6. What did you expect to happen?
Update to succeed

7. Please provide your cluster manifest.

apiVersion: kops.k8s.io/v1alpha2
kind: Cluster
metadata:
  creationTimestamp: "2020-05-22T10:30:56Z"
  name: redacted
spec:
  api:
    dns: {}
    loadBalancer:
      class: Classic
      type: Internal
  authorization:
    rbac: {}
  awsLoadBalancerController:
    enabled: true
  certManager:
    defaultIssuer: redacted
    enabled: true
  channel: stable
  cloudLabels:
    BudgetCode: Kube
    ProjectCode: Kube-Testing-Standalone-Cluster
  cloudProvider: aws
  clusterAutoscaler:
    balanceSimilarNodeGroups: false
    cpuRequest: 100m
    enabled: true
    expander: least-waste
    memoryRequest: 300Mi
    newPodScaleUpDelay: 0s
    scaleDownDelayAfterAdd: 10m0s
    scaleDownUtilizationThreshold: "0.5"
    skipNodesWithLocalStorage: true
    skipNodesWithSystemPods: true
  configBase: s3://redacted/redacted
  etcdClusters:
  - cpuRequest: 200m
    etcdMembers:
    - instanceGroup: master-eu-west-1a
      name: a
    - instanceGroup: master-eu-west-1b
      name: b
    - instanceGroup: master-eu-west-1c
      name: c
    memoryRequest: 100Mi
    name: main
  - cpuRequest: 100m
    etcdMembers:
    - instanceGroup: master-eu-west-1a
      name: a
    - instanceGroup: master-eu-west-1b
      name: b
    - instanceGroup: master-eu-west-1c
      name: c
    memoryRequest: 100Mi
    name: events
  externalPolicies:
    master:
    - arn:aws:iam::redacted:policy/Kubernetes-Cluster-Systems-MasterNodePolicy-1DXUGOJ7A8T6E
    node:
    - arn:aws:iam::redacted:policy/Kubernetes-Cluster-Systems-NodePolicy-K9TNB85U5ELB
  iam:
    allowContainerRegistry: true
    legacy: false
  kubeAPIServer:
    oidcClientID: systems-kubernetes
    oidcGroupsClaim: groups
    oidcIssuerURL: https://redacted/
    oidcUsernameClaim: email
  kubelet:
    anonymousAuth: false
    authenticationTokenWebhook: true
    authorizationMode: Webhook
  kubernetesApiAccess:
  - 10.0.0.0/8
  kubernetesVersion: 1.21.4
  masterInternalName: api.internal.redacted
  masterPublicName: api.redacted
  metricsServer:
    enabled: true
  networkCIDR: 10.30.4.0/22
  networkID: redacted
  networking:
    calico:
      crossSubnet: true
  nodeTerminationHandler:
    enableSQSTerminationDraining: true
    enabled: true
    managedASGTag: aws-node-termination-handler/managed
  nonMasqueradeCIDR: 100.64.0.0/10
  sshAccess:
  - 10.0.0.0/8
  sshKeyName: redacted
  subnets:
  - cidr: 10.30.4.0/23
    egress: External
    id: redacted
    name: eu-west-1a
    type: Private
    zone: eu-west-1a
  - cidr: 10.30.6.0/23
    egress: External
    id: redacted
    name: eu-west-1b
    type: Private
    zone: eu-west-1b
  topology:
    dns:
      type: Public
    masters: private
    nodes: private

9. Anything else do we need to know?

I believe that this is due to a combination of the number of addons we have enabled, and the length of the cluster name, the cluster name is included in many of the policies to limit the resources that the permissions are granted against.

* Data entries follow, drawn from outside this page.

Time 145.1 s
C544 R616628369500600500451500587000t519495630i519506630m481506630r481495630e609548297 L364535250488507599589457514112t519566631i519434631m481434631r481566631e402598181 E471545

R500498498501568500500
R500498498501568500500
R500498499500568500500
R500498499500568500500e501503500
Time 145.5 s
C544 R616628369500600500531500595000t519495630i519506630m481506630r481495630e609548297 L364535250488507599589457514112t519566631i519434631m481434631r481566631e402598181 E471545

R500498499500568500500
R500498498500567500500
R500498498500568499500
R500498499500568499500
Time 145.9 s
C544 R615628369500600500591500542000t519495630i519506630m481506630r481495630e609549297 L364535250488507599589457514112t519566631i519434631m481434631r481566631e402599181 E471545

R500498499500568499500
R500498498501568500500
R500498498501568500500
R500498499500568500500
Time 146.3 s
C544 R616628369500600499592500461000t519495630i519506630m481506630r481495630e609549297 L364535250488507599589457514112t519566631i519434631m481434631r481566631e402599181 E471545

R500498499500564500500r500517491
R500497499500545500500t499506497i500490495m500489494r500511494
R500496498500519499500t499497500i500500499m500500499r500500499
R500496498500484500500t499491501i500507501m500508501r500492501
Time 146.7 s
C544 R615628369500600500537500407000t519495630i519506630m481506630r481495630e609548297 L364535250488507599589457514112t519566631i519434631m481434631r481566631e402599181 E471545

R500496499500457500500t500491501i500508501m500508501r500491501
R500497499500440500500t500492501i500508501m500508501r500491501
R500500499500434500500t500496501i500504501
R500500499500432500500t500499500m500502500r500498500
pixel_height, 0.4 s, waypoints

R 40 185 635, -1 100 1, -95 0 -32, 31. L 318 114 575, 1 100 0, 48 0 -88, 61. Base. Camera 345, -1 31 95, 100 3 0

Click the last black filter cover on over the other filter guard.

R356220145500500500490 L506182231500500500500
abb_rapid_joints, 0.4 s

We have an identical cluster with a shorter name (40 characters long) which works (vs 43 characters, which fails)

Maybe to prevent addons growing the base policy would be to separate policies for addons out onto their own policy?

The text was updated successfully, but these errors were encountered:

BenWolstencroft · 2021-10-25T12:31:36Z

Note: while this gives the same result as #12558 - it's not the same problem, we are not using additional inline permissions for our own policy additions, we use managed policies for this - our configuration is failing based purely on addons being turned on with a long cluster name

rifelpet · 2021-10-25T13:40:02Z

I agree we should put addons in their own policy(s). There is a limit of 10 (increasable to 20) attached IAM policies per IAM role so we'll need to be cognizant of that. We could start with all addons being in one separate policy which should be sufficient for now given that the control plane policy itself is fairly large.

IRSA is another valid workaround and IMO the solution we should be encouraging here, given that each (addon) service account has its own IAM role and policy.

olemarkus · 2021-10-25T17:55:02Z

This bug was filed against kops 1.21. Can you try 1.22.1?

BenWolstencroft · 2021-10-26T11:44:26Z

@olemarkus - same with 1.22.1

olemarkus · 2021-10-26T12:26:42Z

1.22 have a test that specifically captures this. The cluster name is not that long in that test, but the margin is fairly large.
The cluster spec used can be seen here: https://github.com/kubernetes/kops/blob/v1.22.1/tests/integration/update_cluster/many-addons/in-v1alpha2.yaml
and the resulting policy for master nodes can be seen here: https://github.com/kubernetes/kops/blob/v1.22.1/tests/integration/update_cluster/many-addons/data/aws_iam_role_policy_masters.minimal.example.com_policy

Using 1.22.1, it would be interesting how your policy differs from the one above. The one above is just shy of 8k, and the max policy size is 10k. So with regards to cluster name, there should be a decent margin indeed.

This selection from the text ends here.